Peluncuran produk juga akan dilakukan melalui brosur yang dirancang sebaik mungkin agar konsumen tertarik untuk membeli Dragon Chips dan memuat informasi mengenai deskripsi produk, cara pemesanan, lokasi penjualan produk dan lain sebagainya. Penetapan harga ini tidak mengedepankan keinginan pedagang sendiri, namun juga harus mempertimbangkan daya beli masyarakat. Target lokasi pemasaran yang kami pilih dibagi menjadi tiga wilayah yaitu Bengkulu Tengah, Kecamatan Selebar dan Kecamatan Kampung Melayu serta dibantu dengan media sosial.
Kami memilih lokasi ini karena dekat dengan keramaian, kampus dan dekat dengan kawasan perkantoran. Melalui unsur-unsur kualifikasi pesan, tokoh-tokoh dan gaya bahasa yang menginformasikan pesan yang ingin disampaikan, serta media yang digunakan. Kegiatan promosi yang kami lakukan dalam memasarkan produk adalah melalui penyebaran brosur dan media sosial seperti Whatsapp, Facebook dan Instagram.
Analisis peluang usaha
Pesaing atau kompetitor baru akan bermunculan, sehingga cara untuk mengatasi ancaman tersebut adalah dengan membangun brand image Dragon Chips yang ekspansif sehingga mampu menopang pemasaran dan menjadi pemimpin pasar di segmen pasar tersebut. Hasil dari pelatihan yang kami terima adalah mengetahui cara pengelolaan (PIRT) dan cara produksi pangan yang baik untuk industri rumah tangga, serta cara mendapatkan sertifikat halal. Keberlanjutan program ini akan terus berlanjut dengan semakin banyaknya inovasi produk, baik dari buah naga itu sendiri maupun dari buah-buahan lainnya, serta perluasan pangsa pasar khususnya untuk provinsi Bengkulu dan luar kota.
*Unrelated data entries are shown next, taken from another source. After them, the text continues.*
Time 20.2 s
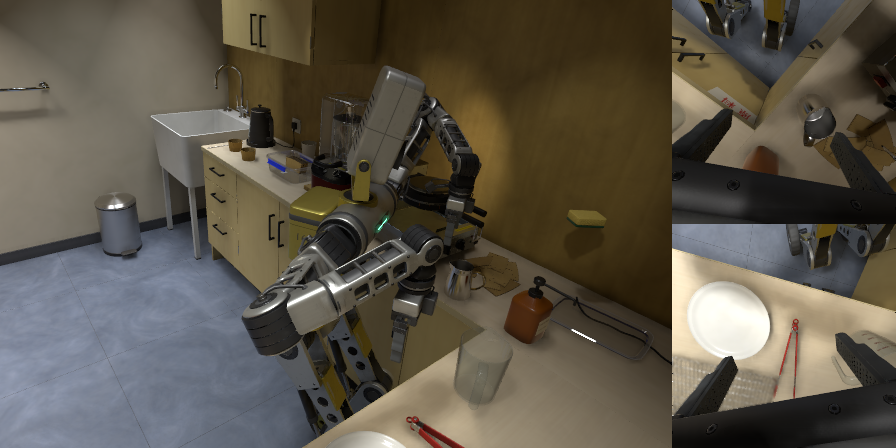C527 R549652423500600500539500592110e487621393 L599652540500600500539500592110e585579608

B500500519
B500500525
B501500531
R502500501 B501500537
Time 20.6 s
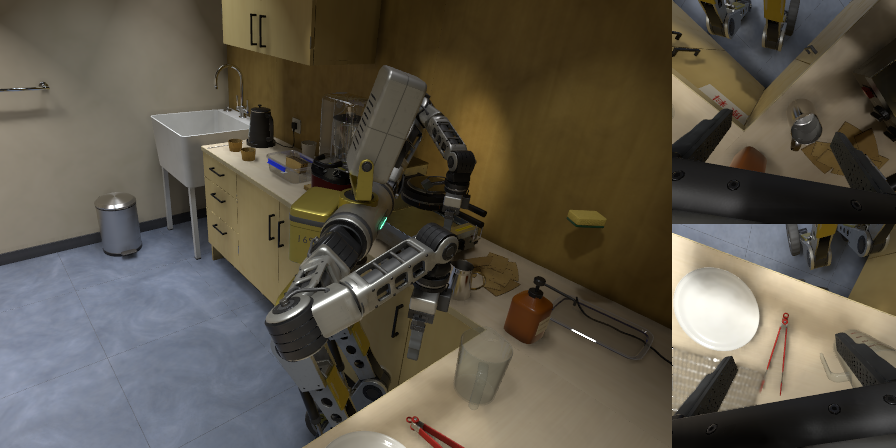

Evaluasi dalam bidang pemasaran khususnya, kami akan meningkatkan pemasaran baik secara langsung maupun tidak langsung. Evaluasi yang kami lakukan secara umum adalah kami menemui beberapa kendala dalam produksi keripik buah naga ini, salah satunya adalah keterbatasan waktu produksi karena bertepatan miliki dengan jadwal kuliah. Kemudian kendala selanjutnya yang kita hadapi adalah buah naga yang merupakan buah musiman sulit didapat dan sulit dibeli langsung dari petaninya, sehingga kita membelinya di pasar atau toko buah yang harganya sedikit lebih mahal. Dalam kendala yang kami hadapi, kami menemukan solusi untuk proses produksi yang lebih efisien jika kami merekrut karyawan dan setelah mengambil gelar sarjana dari Institut Agama Islam Negeri Kota Bengkulu.
Keripik buah naga atau keripik buah naga merupakan terobosan baru pangan sehat berupa keripik buah yang diharapkan dapat memudahkan masyarakat mendapatkan jajanan sehat dan murah. Adanya program kreativitas wirausaha-mahasiswa dragonchip dapat membuka peluang usaha bagi mahasiswa dan masyarakat. Dengan kemajuan proses pembuatan Dragon Chips membuktikan bahwa kita bisa berbisnis atau memproduksinya dimana saja. Dengan menjalankan usaha seperti ini, kita juga bisa membuka lapangan kerja bagi masyarakat sekitar. Keripik Naga atau Dragon Chips merupakan sebuah inovasi baru dalam konsumsi buah-buahan, karena tidak hanya dapat dimakan secara langsung, namun juga dapat diolah menjadi keripik, sehingga keripik yang ditawarkan merupakan keripik yang berasal dari buah-buahan, sehingga aman dan sehat untuk dikonsumsi. mengkonsumsi.
Pada periode berikutnya, disarankan agar Amari Chips terus mengembangkan kegiatan usahanya dan menambah varian makanan ringan agar dapat bersaing dengan produk sejenis lainnya dan merebut pangsa pasar yang ada. 34;Strategi Segmentasi, Targeting, Positioning dan Strategi Penetapan Harga pada Perusahaan Kecap Blekok di Cilacap.” Inovasi dan Kewirausahaan, 2016.